Last week, Apple Announce Its iPhone will soon have a “powerful tool” called Focus that can better manage the buzzing and popping blizzards, which can make it very difficult to concentrate and relax. If the user is busy at work or mutes work emails on weekends, the user will be able to turn off Twitter.
Or they can do something more effective: immediately turn off distracting devices or delete their distracting applications. Apple certainly hopes that you do neither, because it makes money both through the app store and selling iPhone. But you can see why it is keen to look as if it is doing something to calm the digital hustle.
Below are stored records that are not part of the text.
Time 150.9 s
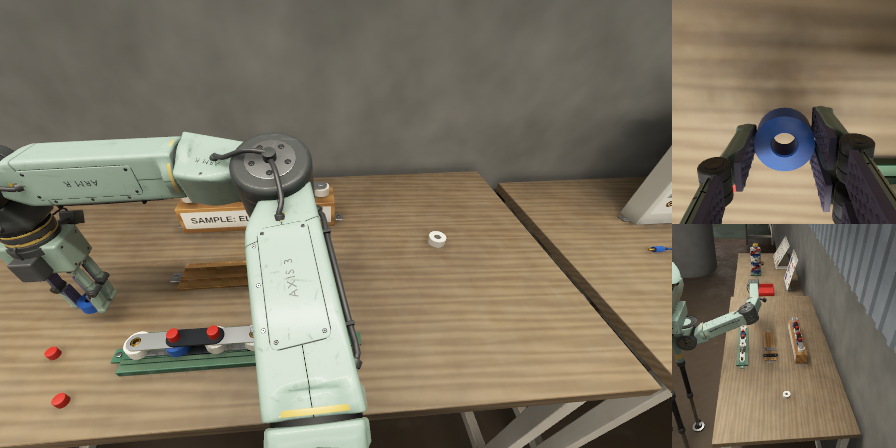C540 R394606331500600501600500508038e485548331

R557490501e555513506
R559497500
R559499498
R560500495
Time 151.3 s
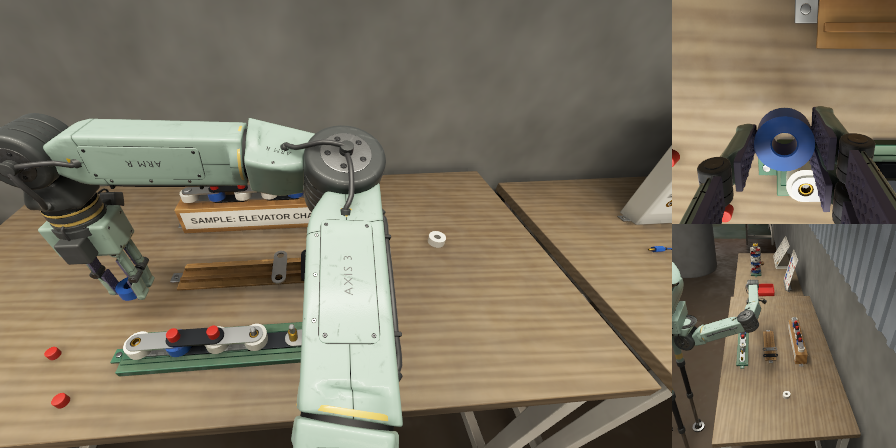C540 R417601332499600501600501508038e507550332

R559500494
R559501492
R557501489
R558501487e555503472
Before the pandemic, an exhausting, always-on work culture was a problem, and it has deteriorated greatly since then.
American workplace expert Jennifer Moss said that we are in the midst of a “job burnout epidemic.” She co-authored a survey of workers in 46 countries/regions last year.Most people say that the job is getting worse and worse, she wrote In the Harvard Business Review. As one interviewee put it: “Email starts at 5:30 in the morning and ends at 10 in the evening, because they know you have nowhere to go. For singles who don’t have a family, the situation is worse because you Can’t say,’I need to take care of my children’.”
These words are supported Official statistics In the UK, people who worked from home last year worked an average of 6 hours of unpaid overtime per week, compared with 3.6 hours for those who had never worked from home.
Considering that the home office will continue to exist after the lockdown, partly because many employees want it, which causes trouble.Working long hours causes hundreds of thousands of deaths every year, this is a pioneering World Health Organization Learn Said last month. Studies have found that working more than 55 hours a week is risky.
No wonder governments around the world are facing increasing pressure to provide workers with a new thing that has long been considered suspicious—the right to disconnect.
This spread is faster than people think, and it’s not just in the docile white-collar workforce.The police in Victoria, Australia, have recently been granted the right to close employees’ get off work after work Association says This is the first such transaction by a law enforcement agency. The association stated that people are “tired of the feeling of being on duty 24/7” and need a chance to rest and recover. Too many post-work job news is trivial or easy to wait.
Ireland issued a code of conduct on the right to disconnect from the Internet in April, and Canada is considering similar measures, as are other countries.
This is good. Concerns that such measures would stifle employer flexibility have been exaggerated. “This has nothing to do with the nine-to-five doctrine,” said Andrew Parks, head of research at the British Prospects Alliance, which is promoting the right to disconnect. “This doesn’t mean that people will say,’It’s 5:02 pm, so I won’t reply to that email’.” It also doesn’t mean that a one-size-fits-all approach is required. This is not what happened in France. The French law that requires companies with more than 50 employees to negotiate on how to best turn off the power has been implemented for more than four years.
A spokeswoman said that French Orange Telecom employees do not have to respond to work information on weekends, holidays or evenings or during training. Alex Sirieys, head of France’s international department, said that at other companies, employees returning from vacation can spend a whole day to make up for what they missed without having to deal with customers or attend internal meetings. FO-Com Trade alliance.
Sirieys said that not all disconnect strategies are perfect. “It depends on the CEO’s wishes,” he told me last week.He added that success also depends on workers and managers simply talking to each other and using common sense, Or common sense. Either way, the ability to shut down always makes sense, and has never been more meaningful than it is now.